Alter Ego: Hoy Ya No Soy Yo

Si hay una frase muy graciosa en el marketing moderno de videojuegos es “sistema de moralidad”. Lo que antes conocíamos como “el final bueno y el final malo” ahora pretende…

Nacho Esains
Tetabester  ·  Historia  |  6 de julio de 2011
987 palabras · 5 min

Si hay una frase muy graciosa en el marketing moderno de videojuegos es “sistema de moralidad”. Lo que antes conocíamos como “el final bueno y el final malo” ahora pretende traspasar esa barrera para permitirnos interpretar el rol de un personaje como nunca lo hicimos antes. The Witcher 2, inFamous 2, BioShock y todos y cada uno de los simpáticos pero cuadradísimos juegos de BioWare venden esta característica como el factor que humaniza los juegos actuales. Actuales, si no contamos Alter Ego, que en 1986 ofrecía una simulación de decisiones y consecuencias mil veces más compleja (y más divertida) (y más delirante) que cualquiera de esas bestias ponderosas.

Alter Ego entra en una categoría poco poblada, la de los juegos diseñados por especialistas en cosas que nada tienen que ver con los juegos. Generalmente estos profesionales sirven de consultores a juegos que quieren aprovechar nombres famosos o necesitan sí o sí asesoría en algún aspecto. El rey del género Juegos Diseñados por Gente que No Debería Diseñar Juegos es Jim Walls, diseñador de la serie Police Quest y pesadilla del pobre Al Lowe que era el que terminaba solucionando sus imposibles puzzles de hacer multas y respetar a rajatabla el procedimiento policial.

Pero Alter Ego habita su propia categoría, ya que el único crédito del juego es el psicólogo Peter Favaro.
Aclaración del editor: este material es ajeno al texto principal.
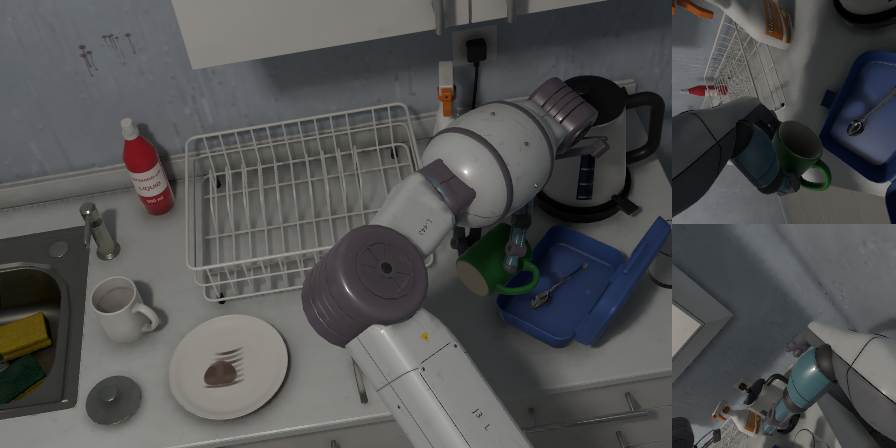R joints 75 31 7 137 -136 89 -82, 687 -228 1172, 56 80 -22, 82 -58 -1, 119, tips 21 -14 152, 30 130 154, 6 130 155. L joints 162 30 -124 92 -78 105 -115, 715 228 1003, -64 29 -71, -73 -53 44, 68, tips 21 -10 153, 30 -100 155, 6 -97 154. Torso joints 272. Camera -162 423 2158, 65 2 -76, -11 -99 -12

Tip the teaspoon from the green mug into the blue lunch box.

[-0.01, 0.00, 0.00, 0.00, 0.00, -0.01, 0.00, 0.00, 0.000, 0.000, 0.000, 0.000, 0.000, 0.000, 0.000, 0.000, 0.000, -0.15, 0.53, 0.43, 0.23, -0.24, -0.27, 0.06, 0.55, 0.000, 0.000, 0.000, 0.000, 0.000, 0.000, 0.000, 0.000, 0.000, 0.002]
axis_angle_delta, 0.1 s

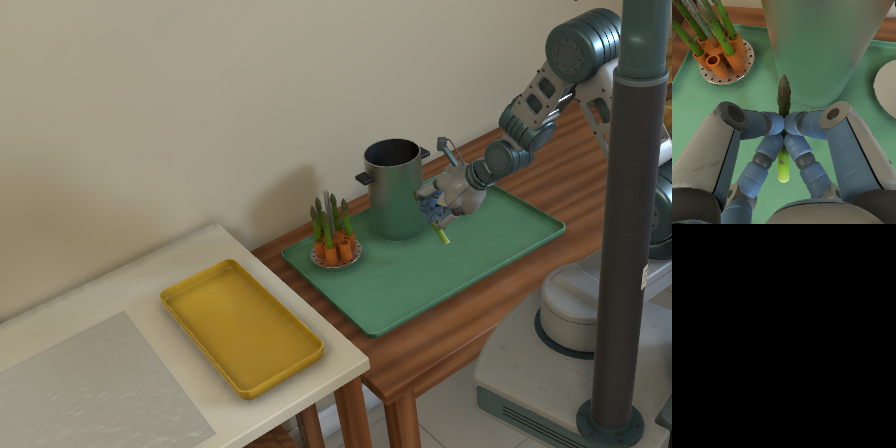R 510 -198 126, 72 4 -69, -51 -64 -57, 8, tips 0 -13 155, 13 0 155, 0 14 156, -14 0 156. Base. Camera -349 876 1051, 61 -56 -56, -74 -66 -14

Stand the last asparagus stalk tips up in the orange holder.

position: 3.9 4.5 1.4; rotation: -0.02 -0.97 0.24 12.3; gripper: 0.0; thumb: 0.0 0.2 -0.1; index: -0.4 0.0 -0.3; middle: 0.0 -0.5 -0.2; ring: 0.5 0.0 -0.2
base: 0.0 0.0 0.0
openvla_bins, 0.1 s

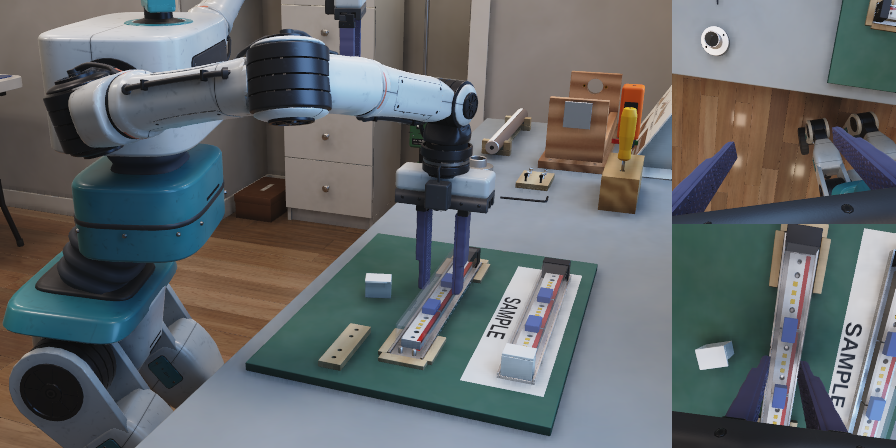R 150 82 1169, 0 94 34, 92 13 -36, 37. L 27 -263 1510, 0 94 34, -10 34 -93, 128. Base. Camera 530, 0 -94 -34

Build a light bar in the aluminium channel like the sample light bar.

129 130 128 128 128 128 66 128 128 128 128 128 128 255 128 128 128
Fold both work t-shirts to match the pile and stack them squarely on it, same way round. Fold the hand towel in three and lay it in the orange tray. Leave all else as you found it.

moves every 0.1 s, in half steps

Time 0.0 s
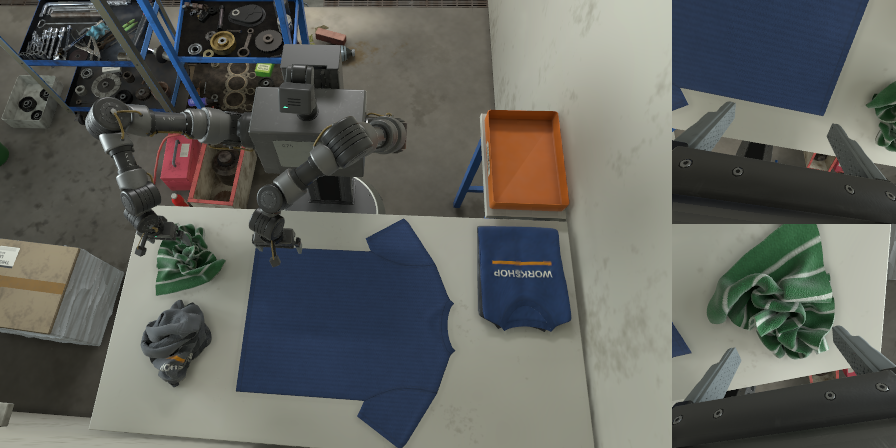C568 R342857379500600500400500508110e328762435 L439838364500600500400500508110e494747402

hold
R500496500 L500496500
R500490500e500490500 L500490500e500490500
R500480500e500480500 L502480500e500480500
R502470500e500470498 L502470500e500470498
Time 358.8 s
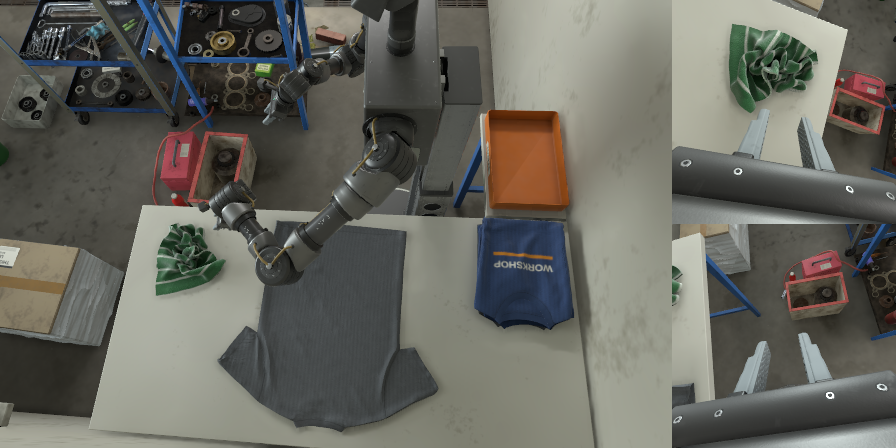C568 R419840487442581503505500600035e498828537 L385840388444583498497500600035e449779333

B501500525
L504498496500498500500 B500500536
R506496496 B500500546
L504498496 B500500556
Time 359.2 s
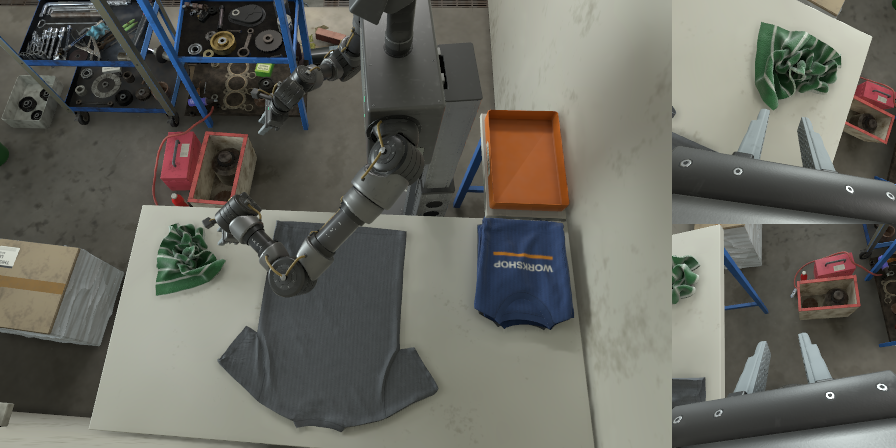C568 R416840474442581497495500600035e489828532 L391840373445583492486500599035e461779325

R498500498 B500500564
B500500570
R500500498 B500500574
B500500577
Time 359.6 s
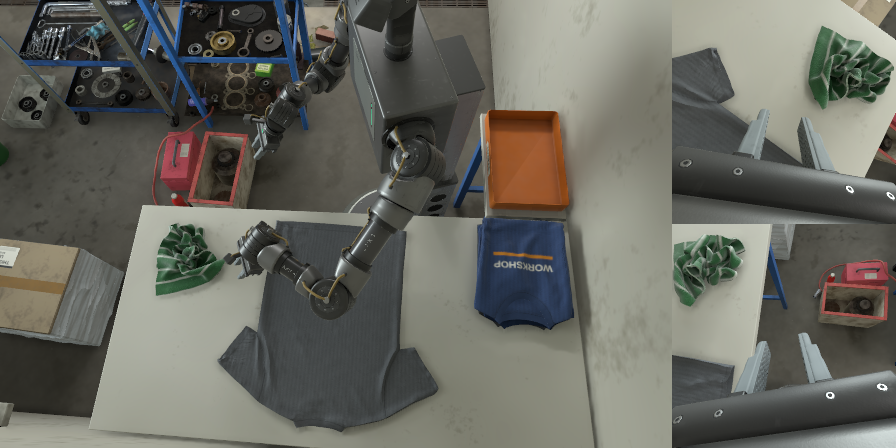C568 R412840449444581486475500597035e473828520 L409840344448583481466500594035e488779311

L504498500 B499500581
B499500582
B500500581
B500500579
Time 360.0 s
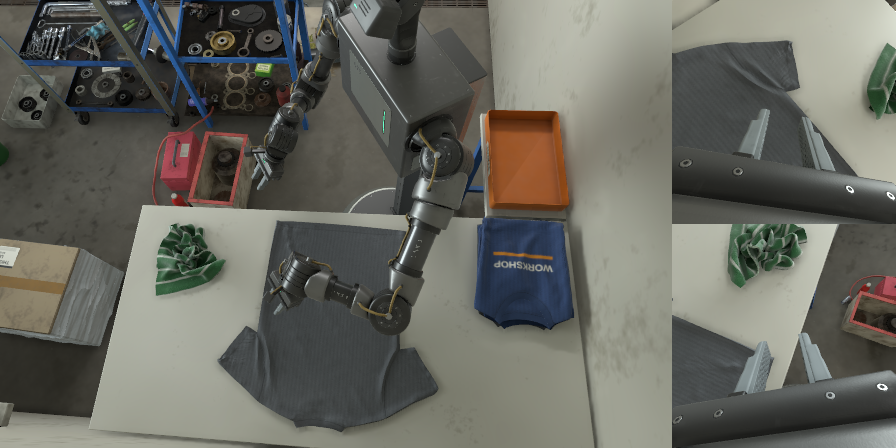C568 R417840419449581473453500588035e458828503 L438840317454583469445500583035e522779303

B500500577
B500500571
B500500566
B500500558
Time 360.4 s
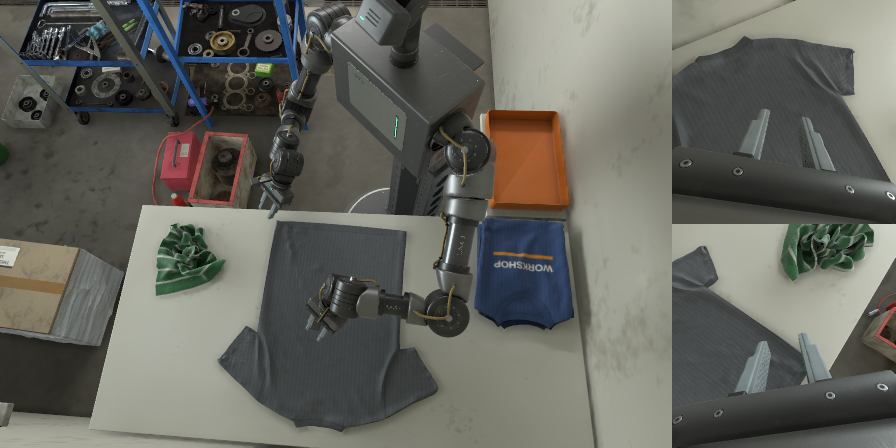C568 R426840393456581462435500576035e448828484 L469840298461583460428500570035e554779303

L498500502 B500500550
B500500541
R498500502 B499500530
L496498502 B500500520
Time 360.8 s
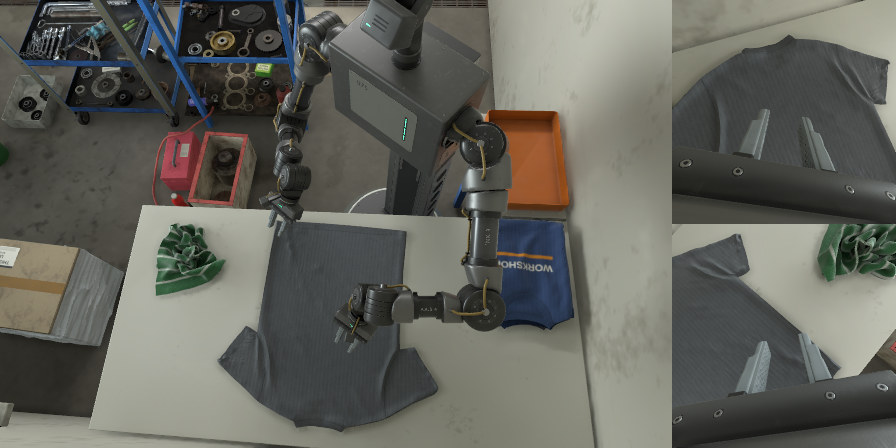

Así que tenemos un juego diseñado por un psicólogo, con gráficos dibujados por un psicólogo, y lógica programada por un psicólogo. Y ni siquiera un psicólogo particularmente bueno. Pero ya vamos a llegar a eso.

En los ochenta, los niños soñábamos en CGA.

Las primeras pantallas de Alter Ego nos dejan claro que este va a ser un juego de leer. Enormes (ENORMES) letras blancas sobre fondo negro nos preguntan si queremos definir nuestra personalidad a través de una serie de preguntas de lo más personales y a veces mortalmente confusas (PIENSO QUE ESTE TEST ES INUTIL – VERDADERO / FALSO).

Uno de los primeros ejemplos de publicidad en un videojuego es este aviso de Geniol.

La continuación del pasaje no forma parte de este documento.